The following code is obviously wrong. What’s the problem?
i <- 0.1
i <- i + 0.05
i
## [1] 0.15
if(i==0.15) cat("i equals 0.15") else cat("i does not equal 0.15")
## i does not equal 0.15
3
General (language agnostic) reason
Since not all numbers can be represented exactly in IEEE floating point arithmetic (the standard that almost all computers use to represent decimal numbers and do math with them), you will not always get what you expected. This is especially true because some values which are simple, finite decimals (such as 0.1 and 0.05) are not represented exactly in the computer and so the results of arithmetic on them may not give a result that is identical to a direct representation of the “known” answer.
This is a well known limitation of computer arithmetic and is discussed in several places:
- The R FAQ has question devoted to it: R FAQ 7.31
- The R Inferno by Patrick Burns devotes the first “Circle” to this problem (starting on page 9)
- David Goldberg, “What Every Computer Scientist Should Know About Floating-point Arithmetic,” ACM Computing Surveys 23, 1 (1991-03), 5-48 doi>10.1145/103162.103163 (revision also available)

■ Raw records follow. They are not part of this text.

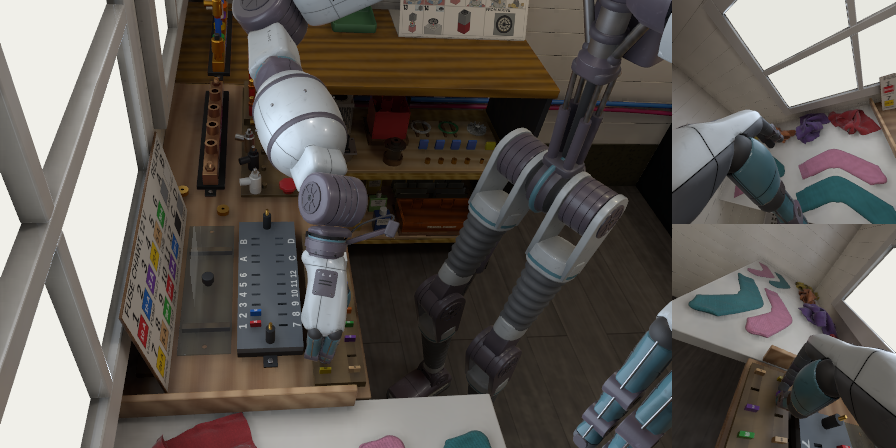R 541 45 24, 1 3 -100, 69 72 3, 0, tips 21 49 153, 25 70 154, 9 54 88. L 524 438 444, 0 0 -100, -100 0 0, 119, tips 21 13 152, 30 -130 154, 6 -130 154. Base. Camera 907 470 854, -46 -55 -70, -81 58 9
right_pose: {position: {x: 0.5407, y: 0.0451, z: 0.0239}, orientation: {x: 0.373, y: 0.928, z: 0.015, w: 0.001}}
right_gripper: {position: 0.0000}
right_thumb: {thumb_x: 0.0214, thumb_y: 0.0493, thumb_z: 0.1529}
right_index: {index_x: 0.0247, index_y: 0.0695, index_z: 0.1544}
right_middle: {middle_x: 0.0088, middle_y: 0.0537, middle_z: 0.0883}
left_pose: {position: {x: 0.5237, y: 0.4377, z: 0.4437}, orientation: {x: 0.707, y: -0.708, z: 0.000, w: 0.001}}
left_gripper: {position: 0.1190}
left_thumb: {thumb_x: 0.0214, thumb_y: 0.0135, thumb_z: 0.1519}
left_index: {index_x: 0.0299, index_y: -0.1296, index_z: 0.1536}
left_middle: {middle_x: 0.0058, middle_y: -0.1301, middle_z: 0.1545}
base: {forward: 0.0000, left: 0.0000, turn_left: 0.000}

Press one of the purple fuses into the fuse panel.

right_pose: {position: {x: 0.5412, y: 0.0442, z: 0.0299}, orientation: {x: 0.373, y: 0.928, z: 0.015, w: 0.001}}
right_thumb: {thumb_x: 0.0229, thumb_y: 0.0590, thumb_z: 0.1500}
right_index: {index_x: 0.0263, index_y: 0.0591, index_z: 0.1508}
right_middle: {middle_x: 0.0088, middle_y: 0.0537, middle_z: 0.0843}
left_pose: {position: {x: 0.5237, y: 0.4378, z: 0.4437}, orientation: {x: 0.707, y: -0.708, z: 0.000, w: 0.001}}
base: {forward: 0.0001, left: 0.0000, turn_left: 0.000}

- The Floating-Point Guide – What Every Programmer Should Know About Floating-Point Arithmetic
- 0.30000000000000004.com compares floating point arithmetic across programming languages
- Several Stack Overflow questions including
- Why are floating point numbers inaccurate?
- Why can’t decimal numbers be represented exactly in binary?
- Is floating point math broken?
- Canonical duplicate for “floating point is inaccurate” (a meta discussion about a canonical answer for this issue)
Comparing scalars
The standard solution to this in R is not to use ==, but rather the all.equal function. Or rather, since all.equal gives lots of detail about the differences if there are any, isTRUE(all.equal(...)).
if(isTRUE(all.equal(i,0.15))) cat("i equals 0.15") else cat("i does not equal 0.15")
yields
i equals 0.15
Some more examples of using all.equal instead of == (the last example is supposed to show that this will correctly show differences).
0.1+0.05==0.15
#[1] FALSE
isTRUE(all.equal(0.1+0.05, 0.15))
#[1] TRUE
1-0.1-0.1-0.1==0.7
#[1] FALSE
isTRUE(all.equal(1-0.1-0.1-0.1, 0.7))
#[1] TRUE
0.3/0.1 == 3
#[1] FALSE
isTRUE(all.equal(0.3/0.1, 3))
#[1] TRUE
0.1+0.1==0.15
#[1] FALSE
isTRUE(all.equal(0.1+0.1, 0.15))
#[1] FALSE
Some more detail, directly copied from an answer to a similar question:
The problem you have encountered is that floating point cannot represent decimal fractions exactly in most cases, which means you will frequently find that exact matches fail.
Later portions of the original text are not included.